De richtlijnen voor wanneer u een cholesteroltest moet laten doen, kunnen variëren en zijn afhankelijk van uw individuele risico.
Hoe vaak moet je een cholesteroltest laten doen? Dat hangt af van aan wie je het vraagt. Richtlijnen kunnen inconsistent zijn. De U.S. Preventive Services Task Force (USPSTF) zegt dat het redelijk kan zijn om ten minste elke 5 jaar een lipidentest te laten doen -- dat omvat cholesterol en triglyceriden --.
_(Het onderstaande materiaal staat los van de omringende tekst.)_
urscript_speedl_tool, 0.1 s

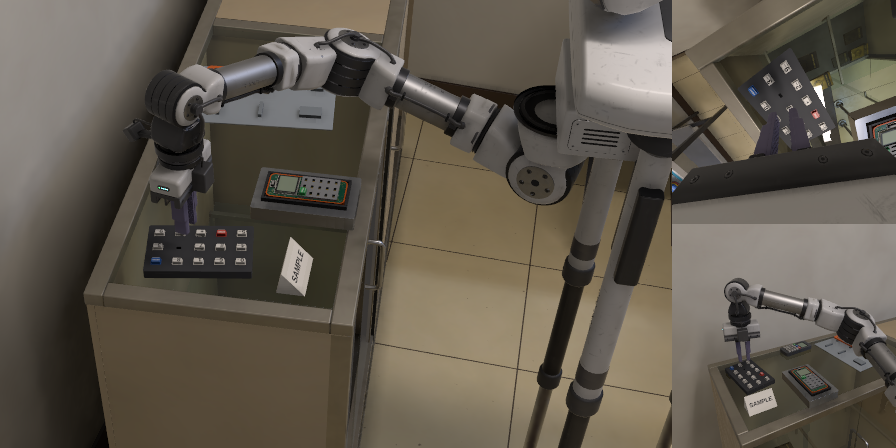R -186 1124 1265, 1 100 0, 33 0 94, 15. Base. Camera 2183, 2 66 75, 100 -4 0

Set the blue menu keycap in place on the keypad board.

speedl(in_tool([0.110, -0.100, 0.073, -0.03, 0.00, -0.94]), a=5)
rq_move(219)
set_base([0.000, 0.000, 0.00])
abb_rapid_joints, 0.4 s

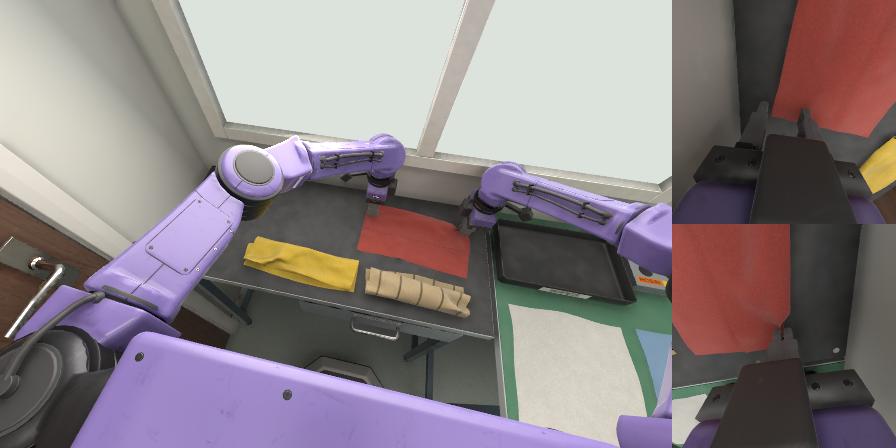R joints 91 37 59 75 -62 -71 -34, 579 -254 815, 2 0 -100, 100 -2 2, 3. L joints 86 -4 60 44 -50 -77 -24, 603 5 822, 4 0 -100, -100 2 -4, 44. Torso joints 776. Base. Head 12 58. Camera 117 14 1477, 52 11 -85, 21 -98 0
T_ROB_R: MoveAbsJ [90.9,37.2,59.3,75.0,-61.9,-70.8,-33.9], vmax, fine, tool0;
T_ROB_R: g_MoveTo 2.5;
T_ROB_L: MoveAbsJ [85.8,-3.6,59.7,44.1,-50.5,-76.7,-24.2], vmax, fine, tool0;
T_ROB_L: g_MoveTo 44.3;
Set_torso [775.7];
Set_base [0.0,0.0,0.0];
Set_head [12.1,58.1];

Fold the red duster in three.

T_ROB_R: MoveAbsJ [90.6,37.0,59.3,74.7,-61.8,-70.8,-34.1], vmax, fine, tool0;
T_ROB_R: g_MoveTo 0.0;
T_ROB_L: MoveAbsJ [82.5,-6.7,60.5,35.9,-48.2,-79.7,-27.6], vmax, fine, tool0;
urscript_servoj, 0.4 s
De American Heart Association (AHA) beveelt de test ten minste elke 4 tot 6 jaar vanaf de leeftijd van 20 jaar aan, zolang uw algemene risico op hartziekten laag is. De CDC geeft hetzelfde advies. Na uw 40e moet uw arts volgens de AHA uw risico op een hartaanval of beroerte in de komende 10 jaar berekenen. Aan de hand van uw individuele risico kan de arts beslissen hoe vaak u moet worden gescreend.
Het National Heart, Lung, and Blood Institute (NHLBI) breidt zijn aanbevelingen uit tot kinderen. Zij zeggen dat kinderen voor het eerst een cholesteroltest moeten ondergaan tussen 9 en 11 jaar en daarna elke 5 jaar een herhalingstest moeten ondergaan. Vanaf 20 jaar raadt de NHLBI aan om elke 5 jaar te testen. Op 45-jarige leeftijd als je een man bent of 55 als je een vrouw bent, moet je beginnen met controles om de twee jaar. Op 65-jarige leeftijd raden ze iedereen aan met jaarlijkse tests te beginnen.
Alle bovengenoemde organisaties wijzen erop dat u mogelijk eerder en vaker moet worden gescreend als u risicofactoren voor hartziekten hebt, zoals een familiegeschiedenis met een hoog cholesterolgehalte of hartziekten. Gezien het gebrek aan consensus en de behoefte aan persoonlijke begeleiding, is de beste optie om het uw huisarts te vragen.
Als uw arts denkt dat het nodig is, zal hij een zogeheten lipidenpanel bestellen. Dit meet LDL-cholesterol (het slechte soort dat de opbouw van vetafzettingen in slagaders veroorzaakt), HDL-cholesterol (het goede soort dat helpt het slechte spul weg te vegen), en totaal cholesterol (een combinatie van beide getallen). Het kan ook uw triglyceriden meten, een ander soort bloedvet.
Als uw resultaten terugkomen, moet u ze met uw arts doornemen. De meeste artsen vinden het totale cholesterol te hoog als het 200 mg/dL of hoger is, vooral als je HDL (het goede spul) niet minstens 40-60 mg/dL van dat totaal uitmaakt.
De AHA geeft niet langer specifieke cutoffs voor gezond en ongezond cholesterol. Ze zeggen dat u de cijfers met uw arts moet bespreken om te weten te komen hoe ze uw algemene risico op hartaandoeningen beïnvloeden.